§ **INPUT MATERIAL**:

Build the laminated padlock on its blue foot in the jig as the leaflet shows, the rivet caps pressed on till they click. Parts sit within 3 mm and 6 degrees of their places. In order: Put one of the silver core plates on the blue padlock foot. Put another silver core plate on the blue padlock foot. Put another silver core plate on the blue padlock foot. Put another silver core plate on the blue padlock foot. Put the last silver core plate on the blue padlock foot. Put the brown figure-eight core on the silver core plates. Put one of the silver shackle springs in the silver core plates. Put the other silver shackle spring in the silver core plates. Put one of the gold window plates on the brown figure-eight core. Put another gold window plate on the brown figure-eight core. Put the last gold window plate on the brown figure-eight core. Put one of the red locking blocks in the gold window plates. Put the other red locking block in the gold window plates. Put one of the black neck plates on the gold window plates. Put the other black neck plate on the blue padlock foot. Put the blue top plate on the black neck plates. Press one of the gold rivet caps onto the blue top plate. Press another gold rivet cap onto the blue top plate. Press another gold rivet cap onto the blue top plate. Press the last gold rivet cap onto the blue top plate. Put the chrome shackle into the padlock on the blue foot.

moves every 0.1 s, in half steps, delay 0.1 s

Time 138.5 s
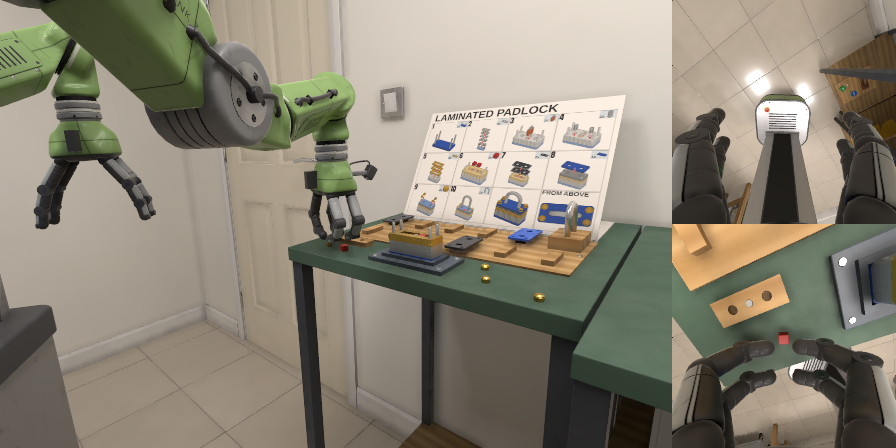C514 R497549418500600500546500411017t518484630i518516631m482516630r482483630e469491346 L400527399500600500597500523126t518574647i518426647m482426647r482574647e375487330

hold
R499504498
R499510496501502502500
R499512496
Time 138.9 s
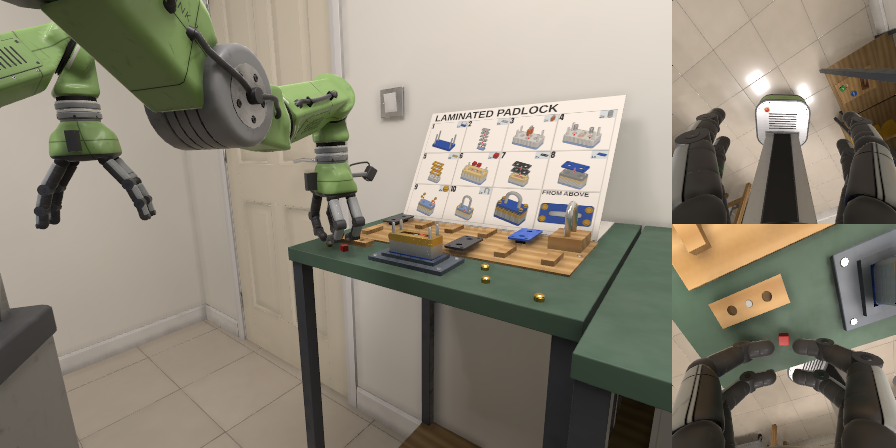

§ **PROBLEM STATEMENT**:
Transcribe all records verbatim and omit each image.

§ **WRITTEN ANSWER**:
Build the laminated padlock on its blue foot in the jig as the leaflet shows, the rivet caps pressed on till they click. Parts sit within 3 mm and 6 degrees of their places. In order: Put one of the silver core plates on the blue padlock foot. Put another silver core plate on the blue padlock foot. Put another silver core plate on the blue padlock foot. Put another silver core plate on the blue padlock foot. Put the last silver core plate on the blue padlock foot. Put the brown figure-eight core on the silver core plates. Put one of the silver shackle springs in the silver core plates. Put the other silver shackle spring in the silver core plates. Put one of the gold window plates on the brown figure-eight core. Put another gold window plate on the brown figure-eight core. Put the last gold window plate on the brown figure-eight core. Put one of the red locking blocks in the gold window plates. Put the other red locking block in the gold window plates. Put one of the black neck plates on the gold window plates. Put the other black neck plate on the blue padlock foot. Put the blue top plate on the black neck plates. Press one of the gold rivet caps onto the blue top plate. Press another gold rivet cap onto the blue top plate. Press another gold rivet cap onto the blue top plate. Press the last gold rivet cap onto the blue top plate. Put the chrome shackle into the padlock on the blue foot.

moves every 0.1 s, in half steps, delay 0.1 s

Time 138.5 s
C514 R497549418500600500546500411017t518484630i518516631m482516630r482483630e469491346 L400527399500600500597500523126t518574647i518426647m482426647r482574647e375487330

hold
R499504498
R499510496501502502500
R499512496
Time 138.9 s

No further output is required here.